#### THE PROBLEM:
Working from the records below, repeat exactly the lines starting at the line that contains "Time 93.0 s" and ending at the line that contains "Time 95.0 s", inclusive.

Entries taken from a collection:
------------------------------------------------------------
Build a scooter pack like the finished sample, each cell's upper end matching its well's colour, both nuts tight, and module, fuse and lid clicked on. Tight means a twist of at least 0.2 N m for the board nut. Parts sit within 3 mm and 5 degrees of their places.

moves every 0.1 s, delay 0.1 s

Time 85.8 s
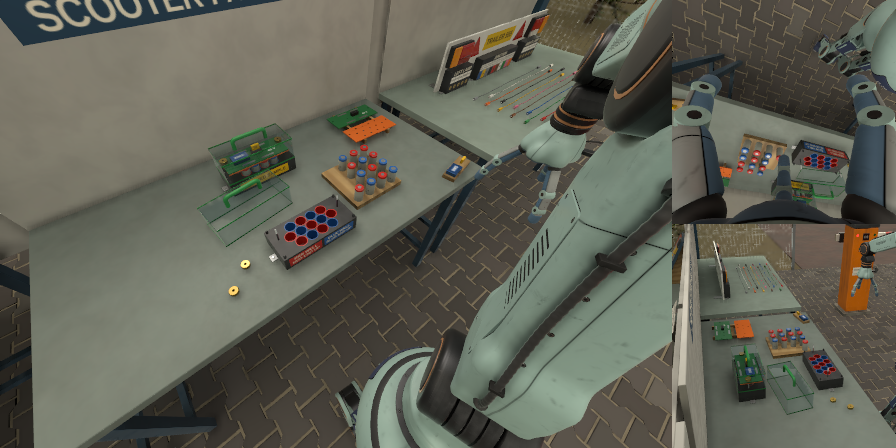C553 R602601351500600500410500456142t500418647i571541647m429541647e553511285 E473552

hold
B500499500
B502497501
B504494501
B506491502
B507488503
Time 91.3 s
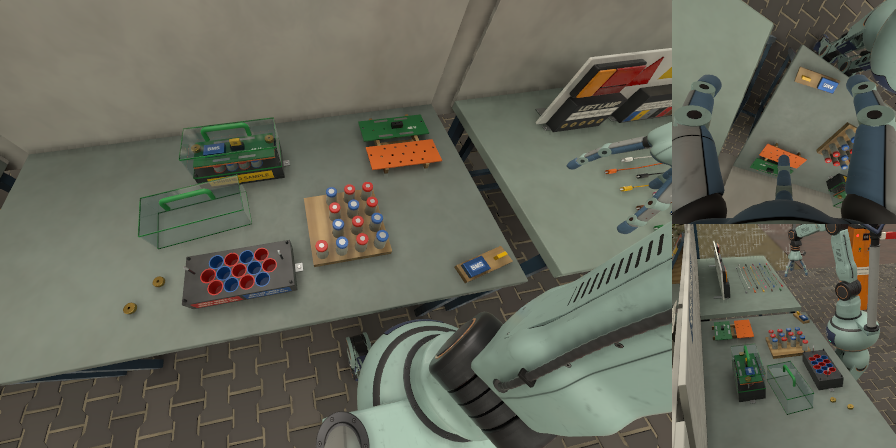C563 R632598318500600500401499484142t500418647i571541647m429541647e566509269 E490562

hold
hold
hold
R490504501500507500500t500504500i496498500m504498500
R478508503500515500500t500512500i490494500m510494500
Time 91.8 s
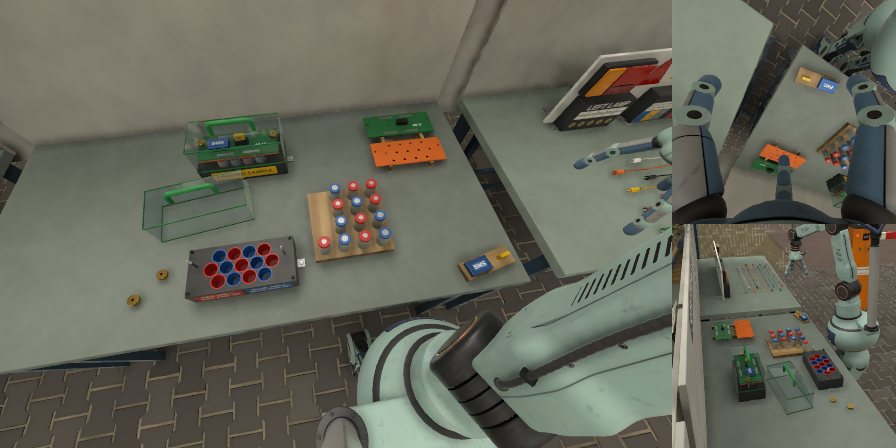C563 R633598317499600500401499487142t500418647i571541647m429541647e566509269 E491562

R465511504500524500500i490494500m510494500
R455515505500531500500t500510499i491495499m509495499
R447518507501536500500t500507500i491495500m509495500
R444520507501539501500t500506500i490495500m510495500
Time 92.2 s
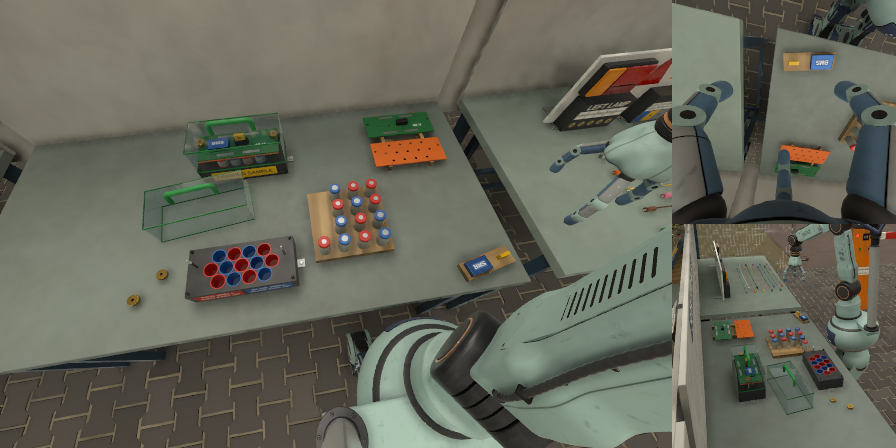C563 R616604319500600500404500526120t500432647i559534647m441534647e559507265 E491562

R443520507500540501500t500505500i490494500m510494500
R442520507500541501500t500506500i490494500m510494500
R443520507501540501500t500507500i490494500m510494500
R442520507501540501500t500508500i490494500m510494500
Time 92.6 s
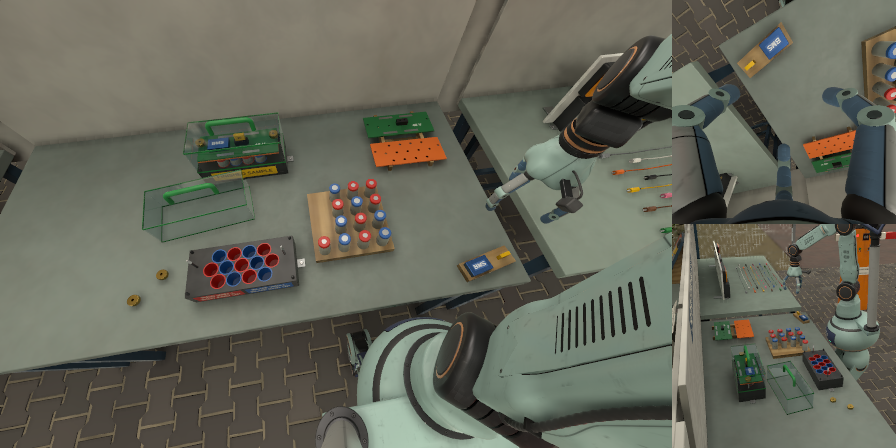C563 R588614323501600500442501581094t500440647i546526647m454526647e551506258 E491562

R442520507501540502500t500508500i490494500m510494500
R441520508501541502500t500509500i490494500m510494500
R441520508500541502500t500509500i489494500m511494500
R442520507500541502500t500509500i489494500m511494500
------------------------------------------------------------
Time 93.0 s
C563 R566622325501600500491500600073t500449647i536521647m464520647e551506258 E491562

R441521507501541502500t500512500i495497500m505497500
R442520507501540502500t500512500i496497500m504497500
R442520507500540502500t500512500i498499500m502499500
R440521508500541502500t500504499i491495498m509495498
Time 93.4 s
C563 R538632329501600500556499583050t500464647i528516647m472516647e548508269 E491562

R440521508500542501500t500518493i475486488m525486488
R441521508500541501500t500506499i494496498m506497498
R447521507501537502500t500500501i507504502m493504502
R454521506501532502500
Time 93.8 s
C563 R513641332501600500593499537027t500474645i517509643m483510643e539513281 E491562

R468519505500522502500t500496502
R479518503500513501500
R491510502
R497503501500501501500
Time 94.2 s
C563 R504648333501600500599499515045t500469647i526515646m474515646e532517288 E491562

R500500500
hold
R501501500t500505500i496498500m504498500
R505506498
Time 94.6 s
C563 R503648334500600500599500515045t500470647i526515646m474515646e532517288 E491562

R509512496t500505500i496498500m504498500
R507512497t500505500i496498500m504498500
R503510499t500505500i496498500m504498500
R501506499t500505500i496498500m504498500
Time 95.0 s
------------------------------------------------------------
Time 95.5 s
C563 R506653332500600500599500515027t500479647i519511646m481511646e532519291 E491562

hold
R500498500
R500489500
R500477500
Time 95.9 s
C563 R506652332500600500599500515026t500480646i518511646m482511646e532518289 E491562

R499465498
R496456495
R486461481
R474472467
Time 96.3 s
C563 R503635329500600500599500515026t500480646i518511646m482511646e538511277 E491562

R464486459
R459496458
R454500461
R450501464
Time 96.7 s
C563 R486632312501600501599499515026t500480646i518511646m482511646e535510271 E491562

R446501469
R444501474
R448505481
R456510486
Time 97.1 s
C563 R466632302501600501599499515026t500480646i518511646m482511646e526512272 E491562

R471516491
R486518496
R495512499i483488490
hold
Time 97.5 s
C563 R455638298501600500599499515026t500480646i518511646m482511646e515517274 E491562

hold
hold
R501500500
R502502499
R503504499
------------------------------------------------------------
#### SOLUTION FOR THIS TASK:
Time 93.0 s
C563 R566622325501600500491500600073t500449647i536521647m464520647e551506258 E491562

R441521507501541502500t500512500i495497500m505497500
R442520507501540502500t500512500i496497500m504497500
R442520507500540502500t500512500i498499500m502499500
R440521508500541502500t500504499i491495498m509495498
Time 93.4 s
C563 R538632329501600500556499583050t500464647i528516647m472516647e548508269 E491562

R440521508500542501500t500518493i475486488m525486488
R441521508500541501500t500506499i494496498m506497498
R447521507501537502500t500500501i507504502m493504502
R454521506501532502500
Time 93.8 s
C563 R513641332501600500593499537027t500474645i517509643m483510643e539513281 E491562

R468519505500522502500t500496502
R479518503500513501500
R491510502
R497503501500501501500
Time 94.2 s
C563 R504648333501600500599499515045t500469647i526515646m474515646e532517288 E491562

R500500500
hold
R501501500t500505500i496498500m504498500
R505506498
Time 94.6 s
C563 R503648334500600500599500515045t500470647i526515646m474515646e532517288 E491562

R509512496t500505500i496498500m504498500
R507512497t500505500i496498500m504498500
R503510499t500505500i496498500m504498500
R501506499t500505500i496498500m504498500
Time 95.0 s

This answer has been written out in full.